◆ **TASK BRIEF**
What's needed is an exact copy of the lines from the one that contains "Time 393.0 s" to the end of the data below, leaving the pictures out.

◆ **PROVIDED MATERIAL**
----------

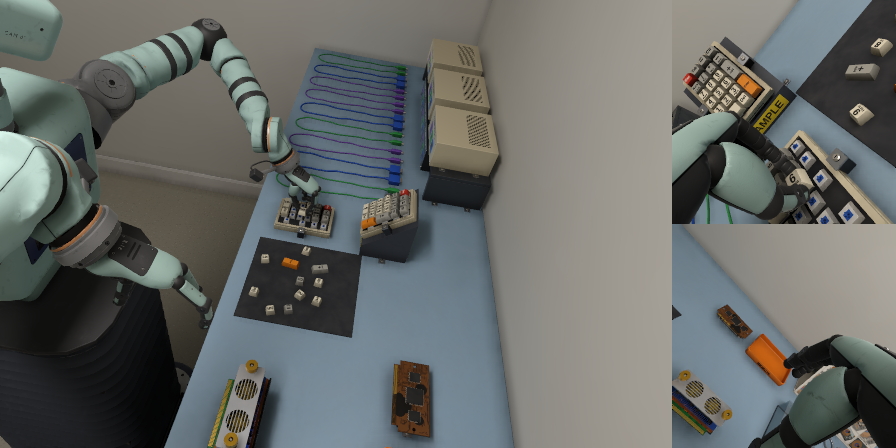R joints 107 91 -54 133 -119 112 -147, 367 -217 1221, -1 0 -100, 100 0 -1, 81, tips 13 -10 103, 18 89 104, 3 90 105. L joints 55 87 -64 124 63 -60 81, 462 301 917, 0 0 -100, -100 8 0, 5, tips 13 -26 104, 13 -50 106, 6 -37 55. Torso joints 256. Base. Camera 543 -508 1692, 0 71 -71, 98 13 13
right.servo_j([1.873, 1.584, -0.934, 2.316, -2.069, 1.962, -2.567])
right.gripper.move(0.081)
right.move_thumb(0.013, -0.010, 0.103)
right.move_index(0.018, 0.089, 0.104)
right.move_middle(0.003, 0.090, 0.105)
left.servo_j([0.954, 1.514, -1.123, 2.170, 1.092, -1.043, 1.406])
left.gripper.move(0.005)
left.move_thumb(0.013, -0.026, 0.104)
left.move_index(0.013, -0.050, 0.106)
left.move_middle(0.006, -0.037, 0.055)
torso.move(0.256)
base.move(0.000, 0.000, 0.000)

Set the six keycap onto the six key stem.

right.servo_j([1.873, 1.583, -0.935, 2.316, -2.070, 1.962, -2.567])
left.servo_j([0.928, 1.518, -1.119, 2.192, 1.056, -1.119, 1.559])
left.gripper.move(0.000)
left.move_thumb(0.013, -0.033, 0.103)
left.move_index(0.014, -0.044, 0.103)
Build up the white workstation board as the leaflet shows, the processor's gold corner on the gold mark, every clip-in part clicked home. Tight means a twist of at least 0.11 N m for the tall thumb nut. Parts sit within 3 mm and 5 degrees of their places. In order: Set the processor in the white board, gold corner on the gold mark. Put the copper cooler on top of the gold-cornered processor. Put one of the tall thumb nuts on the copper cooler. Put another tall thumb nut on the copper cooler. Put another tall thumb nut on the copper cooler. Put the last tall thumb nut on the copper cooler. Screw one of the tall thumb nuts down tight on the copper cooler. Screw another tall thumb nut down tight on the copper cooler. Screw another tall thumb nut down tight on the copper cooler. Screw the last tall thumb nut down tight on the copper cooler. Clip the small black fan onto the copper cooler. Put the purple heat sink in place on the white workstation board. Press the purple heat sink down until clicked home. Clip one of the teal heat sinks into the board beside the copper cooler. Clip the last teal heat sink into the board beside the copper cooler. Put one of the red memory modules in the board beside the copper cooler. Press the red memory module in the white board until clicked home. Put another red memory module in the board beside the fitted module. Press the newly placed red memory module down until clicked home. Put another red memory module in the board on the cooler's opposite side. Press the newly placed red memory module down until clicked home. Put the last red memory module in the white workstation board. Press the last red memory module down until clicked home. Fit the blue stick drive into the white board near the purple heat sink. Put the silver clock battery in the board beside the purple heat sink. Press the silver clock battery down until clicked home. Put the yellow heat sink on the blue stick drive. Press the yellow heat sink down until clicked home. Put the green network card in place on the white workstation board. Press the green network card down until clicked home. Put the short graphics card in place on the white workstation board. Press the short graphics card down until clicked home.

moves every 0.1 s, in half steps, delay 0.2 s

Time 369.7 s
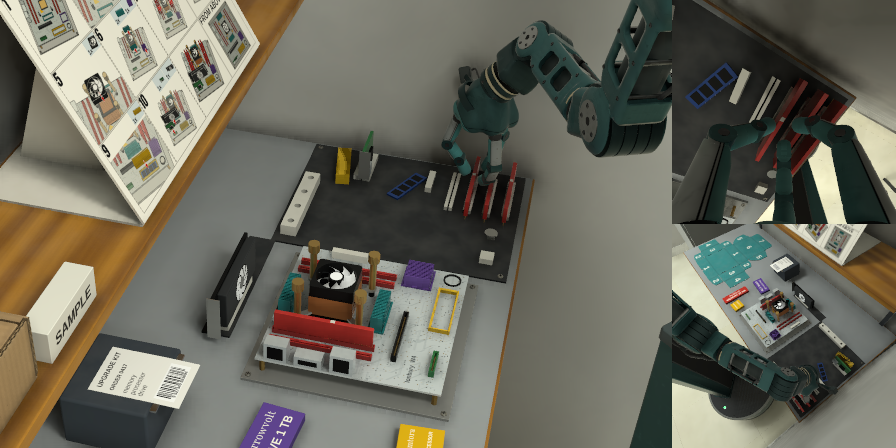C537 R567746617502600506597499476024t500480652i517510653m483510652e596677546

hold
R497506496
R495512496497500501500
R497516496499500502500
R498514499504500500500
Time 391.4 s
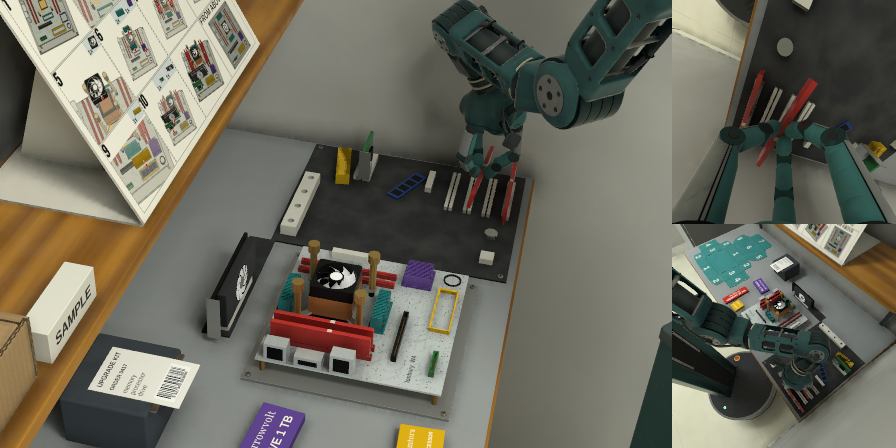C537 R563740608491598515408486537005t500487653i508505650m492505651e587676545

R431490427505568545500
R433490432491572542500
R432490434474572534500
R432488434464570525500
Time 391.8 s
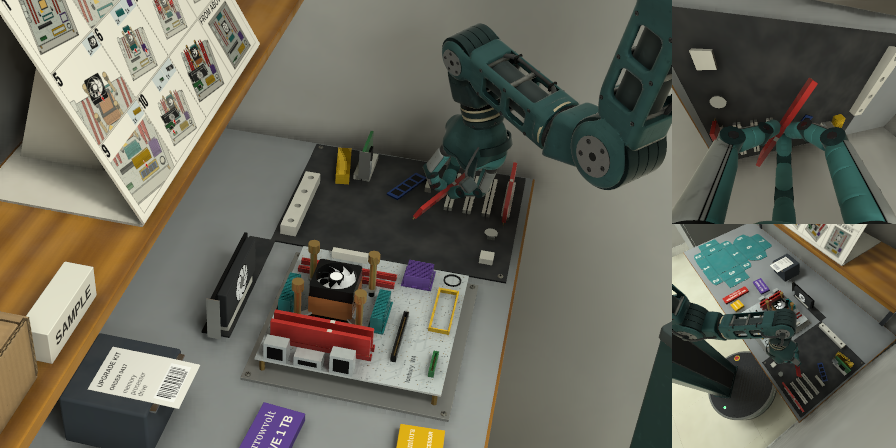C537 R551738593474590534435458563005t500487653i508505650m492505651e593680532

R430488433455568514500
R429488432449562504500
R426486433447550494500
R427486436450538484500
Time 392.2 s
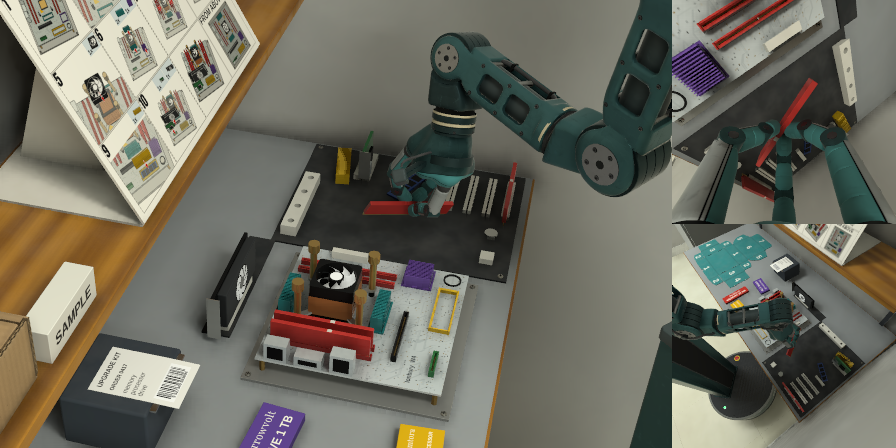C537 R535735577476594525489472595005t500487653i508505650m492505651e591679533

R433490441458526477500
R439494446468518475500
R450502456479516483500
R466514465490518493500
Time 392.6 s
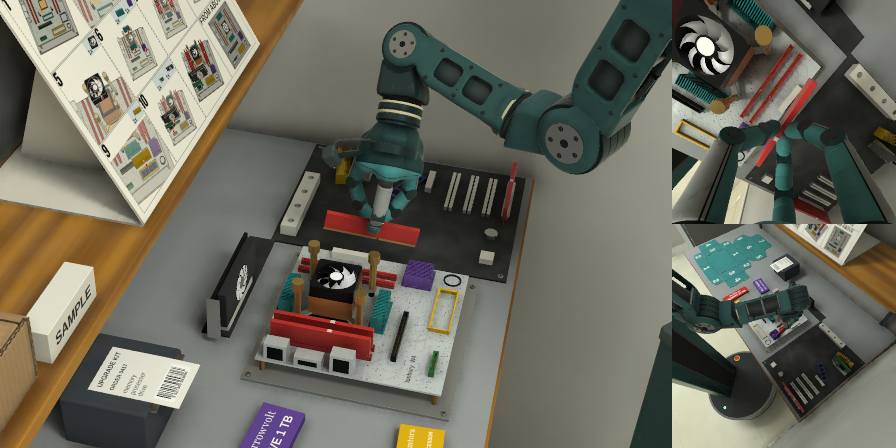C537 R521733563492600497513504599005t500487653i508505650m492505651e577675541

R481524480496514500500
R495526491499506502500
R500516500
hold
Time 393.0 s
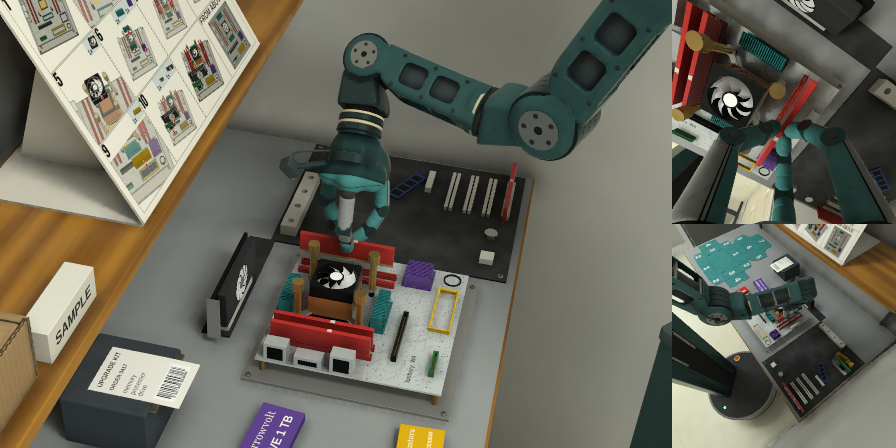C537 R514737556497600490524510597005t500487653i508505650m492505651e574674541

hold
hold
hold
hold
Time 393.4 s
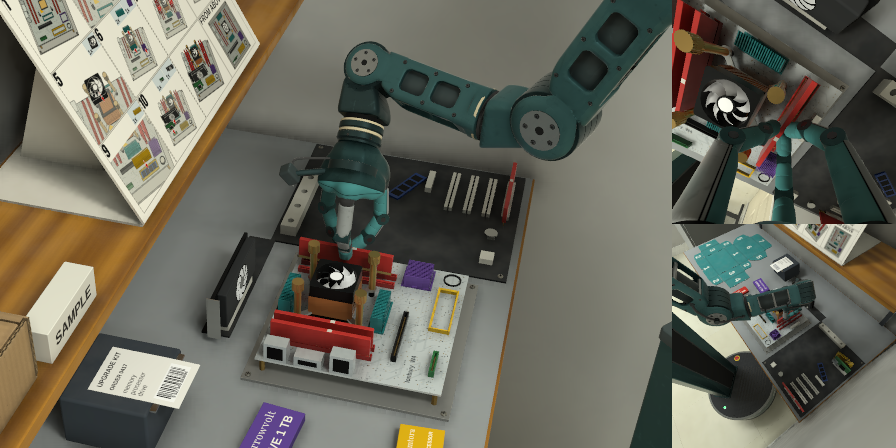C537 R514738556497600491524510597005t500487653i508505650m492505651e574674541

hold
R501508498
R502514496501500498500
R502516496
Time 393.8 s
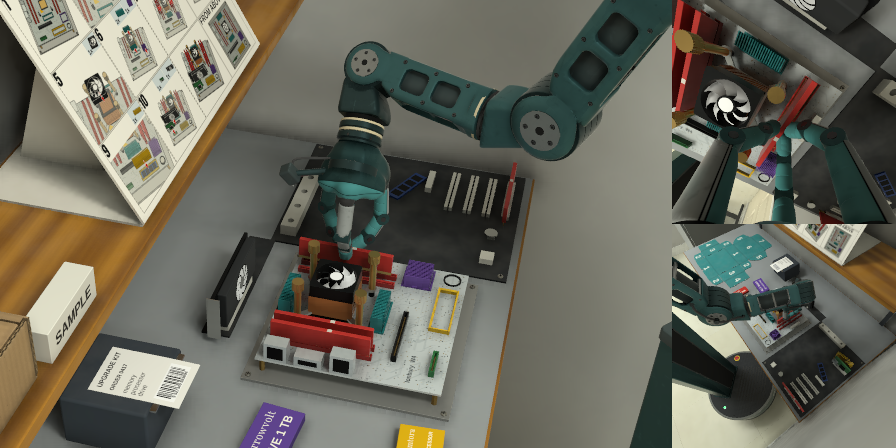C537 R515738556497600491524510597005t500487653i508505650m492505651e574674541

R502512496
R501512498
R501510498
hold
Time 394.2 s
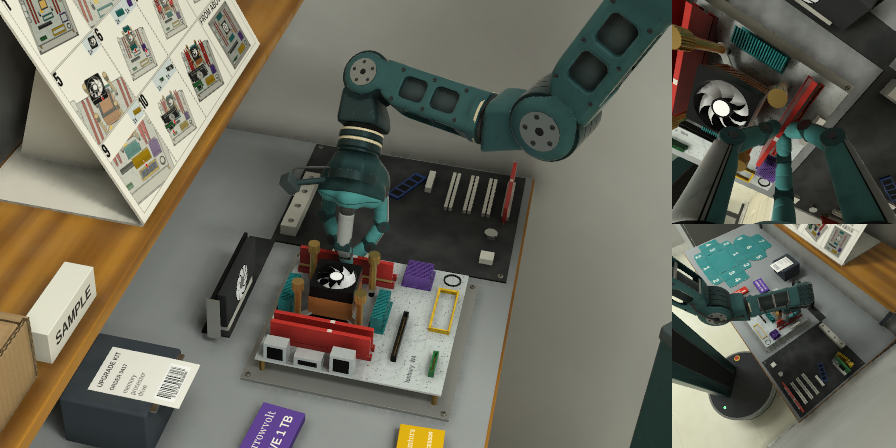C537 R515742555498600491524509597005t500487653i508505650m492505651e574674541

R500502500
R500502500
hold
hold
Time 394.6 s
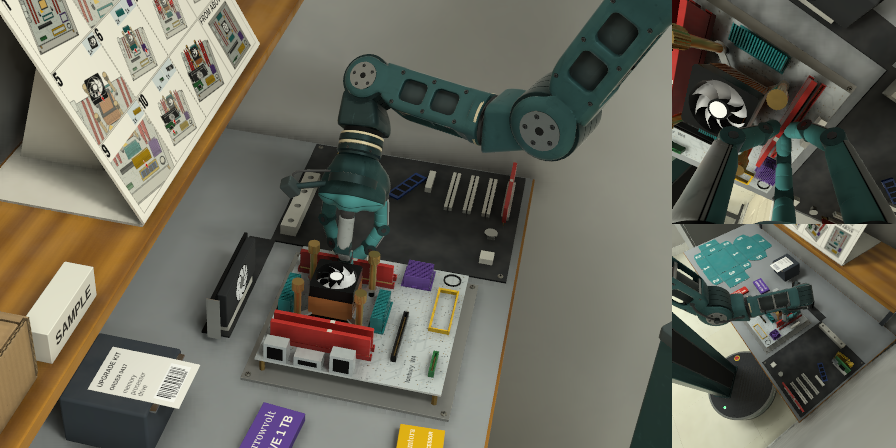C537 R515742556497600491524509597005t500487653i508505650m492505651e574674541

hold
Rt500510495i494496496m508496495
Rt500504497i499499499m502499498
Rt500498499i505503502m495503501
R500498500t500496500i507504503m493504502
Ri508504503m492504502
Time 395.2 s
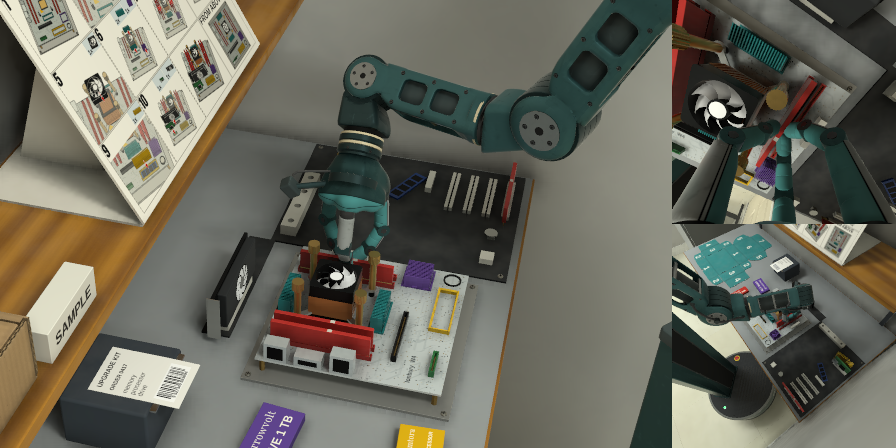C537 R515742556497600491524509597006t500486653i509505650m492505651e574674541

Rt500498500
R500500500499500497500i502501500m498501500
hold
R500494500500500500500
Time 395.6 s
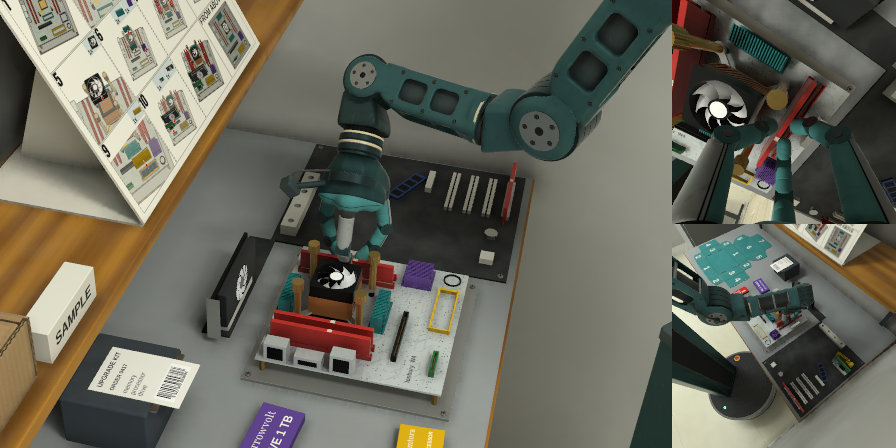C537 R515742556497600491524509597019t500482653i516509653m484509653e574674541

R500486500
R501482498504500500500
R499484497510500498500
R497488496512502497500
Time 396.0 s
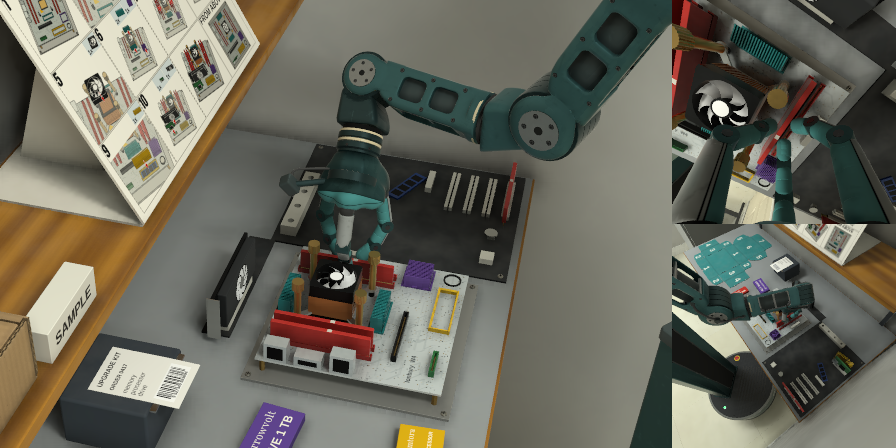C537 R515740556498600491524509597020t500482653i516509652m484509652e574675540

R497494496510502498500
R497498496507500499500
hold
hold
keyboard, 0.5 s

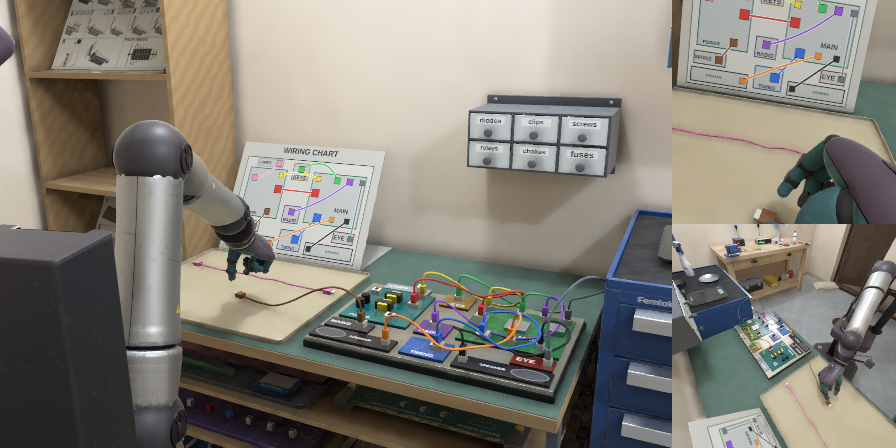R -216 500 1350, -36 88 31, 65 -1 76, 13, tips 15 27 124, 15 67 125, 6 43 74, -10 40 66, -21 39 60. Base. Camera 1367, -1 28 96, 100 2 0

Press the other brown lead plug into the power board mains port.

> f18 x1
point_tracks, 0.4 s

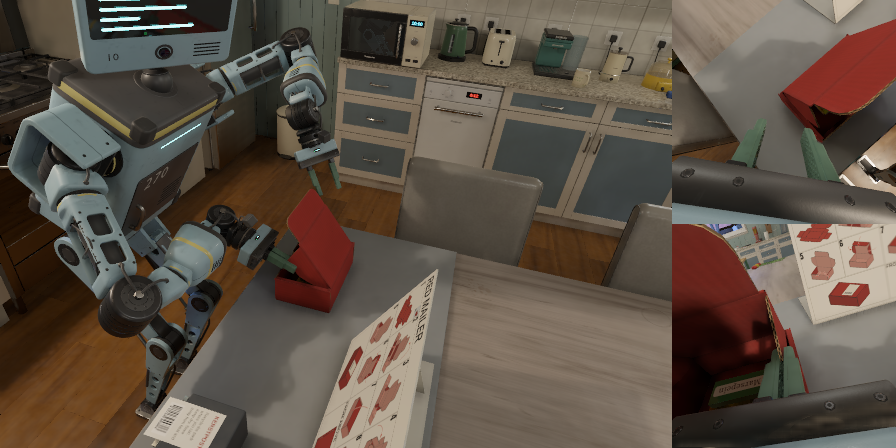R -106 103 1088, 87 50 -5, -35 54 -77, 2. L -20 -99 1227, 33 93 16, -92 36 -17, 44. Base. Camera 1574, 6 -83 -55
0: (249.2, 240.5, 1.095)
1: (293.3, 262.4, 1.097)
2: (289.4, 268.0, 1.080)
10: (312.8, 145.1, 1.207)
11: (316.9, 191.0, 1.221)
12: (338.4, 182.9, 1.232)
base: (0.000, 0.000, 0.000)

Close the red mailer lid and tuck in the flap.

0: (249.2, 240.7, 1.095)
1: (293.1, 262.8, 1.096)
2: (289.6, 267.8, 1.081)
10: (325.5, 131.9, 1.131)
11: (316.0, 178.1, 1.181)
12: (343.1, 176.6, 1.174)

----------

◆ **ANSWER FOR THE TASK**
Time 393.0 s
C537 R514737556497600490524510597005t500487653i508505650m492505651e574674541

hold
hold
hold
hold
Time 393.4 s
C537 R514738556497600491524510597005t500487653i508505650m492505651e574674541

hold
R501508498
R502514496501500498500
R502516496
Time 393.8 s
C537 R515738556497600491524510597005t500487653i508505650m492505651e574674541

R502512496
R501512498
R501510498
hold
Time 394.2 s
C537 R515742555498600491524509597005t500487653i508505650m492505651e574674541

R500502500
R500502500
hold
hold
Time 394.6 s
C537 R515742556497600491524509597005t500487653i508505650m492505651e574674541

hold
Rt500510495i494496496m508496495
Rt500504497i499499499m502499498
Rt500498499i505503502m495503501
R500498500t500496500i507504503m493504502
Ri508504503m492504502
Time 395.2 s
C537 R515742556497600491524509597006t500486653i509505650m492505651e574674541

Rt500498500
R500500500499500497500i502501500m498501500
hold
R500494500500500500500
Time 395.6 s
C537 R515742556497600491524509597019t500482653i516509653m484509653e574674541

R500486500
R501482498504500500500
R499484497510500498500
R497488496512502497500
Time 396.0 s
C537 R515740556498600491524509597020t500482653i516509652m484509652e574675540

R497494496510502498500
R497498496507500499500
hold
hold
keyboard, 0.5 s

R -216 500 1350, -36 88 31, 65 -1 76, 13, tips 15 27 124, 15 67 125, 6 43 74, -10 40 66, -21 39 60. Base. Camera 1367, -1 28 96, 100 2 0

Press the other brown lead plug into the power board mains port.

> f18 x1
point_tracks, 0.4 s

R -106 103 1088, 87 50 -5, -35 54 -77, 2. L -20 -99 1227, 33 93 16, -92 36 -17, 44. Base. Camera 1574, 6 -83 -55
0: (249.2, 240.5, 1.095)
1: (293.3, 262.4, 1.097)
2: (289.4, 268.0, 1.080)
10: (312.8, 145.1, 1.207)
11: (316.9, 191.0, 1.221)
12: (338.4, 182.9, 1.232)
base: (0.000, 0.000, 0.000)

Close the red mailer lid and tuck in the flap.

0: (249.2, 240.7, 1.095)
1: (293.1, 262.8, 1.096)
2: (289.6, 267.8, 1.081)
10: (325.5, 131.9, 1.131)
11: (316.0, 178.1, 1.181)
12: (343.1, 176.6, 1.174)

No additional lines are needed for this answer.